U.S. Stock Futures Surge as U.S.-Iran Ceasefire Eases Oil Supply Fears
Ceasefire Agreement Triggers Global Market Repricing
By 03:19 ET (07:19 GMT), Dow futures had risen by 1,076 points, or 2.3%, S&P 500 futures were up 168 points, or 2.5%, and Nasdaq 100 futures had climbed 799 points, or 3.3%. This followed a mostly subdued prior session on Wall Street, when traders were focused on a U.S. deadline for Iran to reopen the Strait of Hormuz or face major military action, a deadline that was ultimately averted.
The ceasefire was reached at the “11th hour” and mediated by Pakistan. In a social media post, U.S. President Donald Trump said the agreement followed conversations with Pakistani leaders, after Pakistan called on him to withdraw the Tuesday 8 p.m. Eastern time ultimatum. Trump agreed to suspend an attack on Iran for two weeks.
Iran’s foreign minister, Abbas Araghchi, stated that Tehran would “cease their defensive operation” and enable “safe passage” through the Strait of Hormuz if shipping is coordinated with the Iranian military. Pakistani Prime Minister Shehbaz Sharif invited U.S. and Iranian officials to Islamabad for talks on Friday. Israel, which joined the U.S. in launching an assault on Iran in late February, backed Trump’s decision, according to a statement from Prime Minister Benjamin Netanyahu’s office.

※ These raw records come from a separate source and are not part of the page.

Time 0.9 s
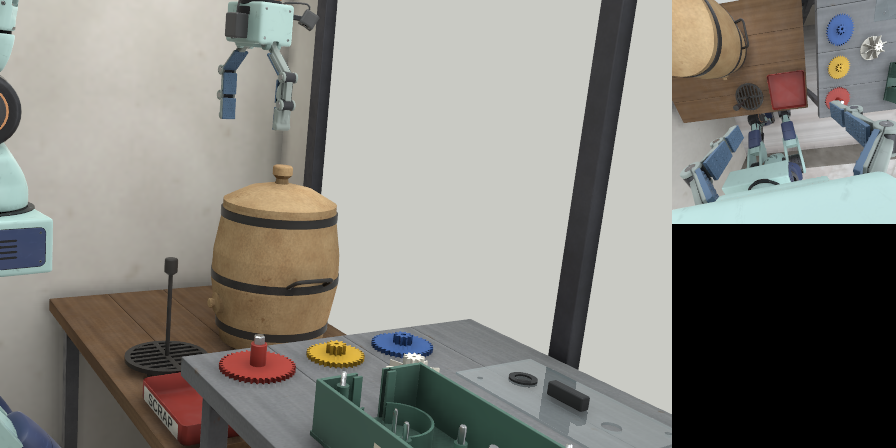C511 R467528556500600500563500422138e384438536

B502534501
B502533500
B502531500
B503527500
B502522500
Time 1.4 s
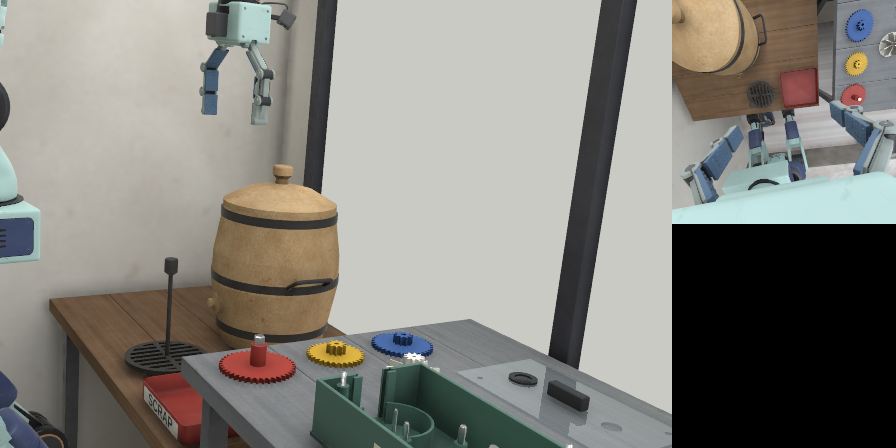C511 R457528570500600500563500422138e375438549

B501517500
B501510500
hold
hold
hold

Energy, Safe-Haven Assets, and Policy Expectations React
Oil prices fell sharply following the announcement, although they remained above pre-war levels. By 03:44 ET (07:44 GMT), Brent crude futures were down more than 13% at $94.85 per barrel, while U.S. West Texas Intermediate futures dropped 14.8% to $96.23 per barrel.
Gold prices advanced to an almost three-week high on Wednesday, supported by a weaker dollar and a reassessment of near-term risks. Spot gold was up 2.4% at $4,818.63 an ounce.
U.S. government bonds also rallied as markets revived bets that Federal Reserve interest rate cuts could be considered again later this year. Earlier, expectations for rate reductions in 2026 had largely been removed on concerns that a war-driven energy shock would intensify inflation.
Analysts at Vital Knowledge wrote that equities which had gained from the conflict, including energy firms, commodity chemicals producers, and defense contractors, “will probably suffer aggressive profit taking” following the ceasefire. They added that consumer discretionary stocks “should see the biggest rally.”
Separately, Shell cut its first-quarter gas production outlook and warned of ongoing uncertainty linked to the conflict.
FAQ
What caused U.S. stock futures to rise?
U.S. stock futures rose after the U.S. and Iran agreed to a temporary ceasefire and Iran pledged to allow safe tanker passage through the Strait of Hormuz, easing fears of an extended energy supply disruption.
How did oil prices react to the ceasefire?
Brent crude futures fell by more than 13% to $94.85 per barrel, and U.S. West Texas Intermediate futures declined 14.8% to $96.23 per barrel, moving back below $100 but remaining above pre-war levels.
What was the market impact on gold and bonds?
Gold prices climbed 2.4% to $4,818.63 an ounce, nearing a three-week high, while U.S. government bonds rallied as investors renewed expectations that Federal Reserve rate cuts may be possible later this year.
Which sectors are expected to be most affected in equity markets?
According to analysts at Vital Knowledge, energy, commodity chemicals, and defense stocks that benefited from the conflict may see profit taking, while consumer discretionary stocks are expected to experience the strongest rally.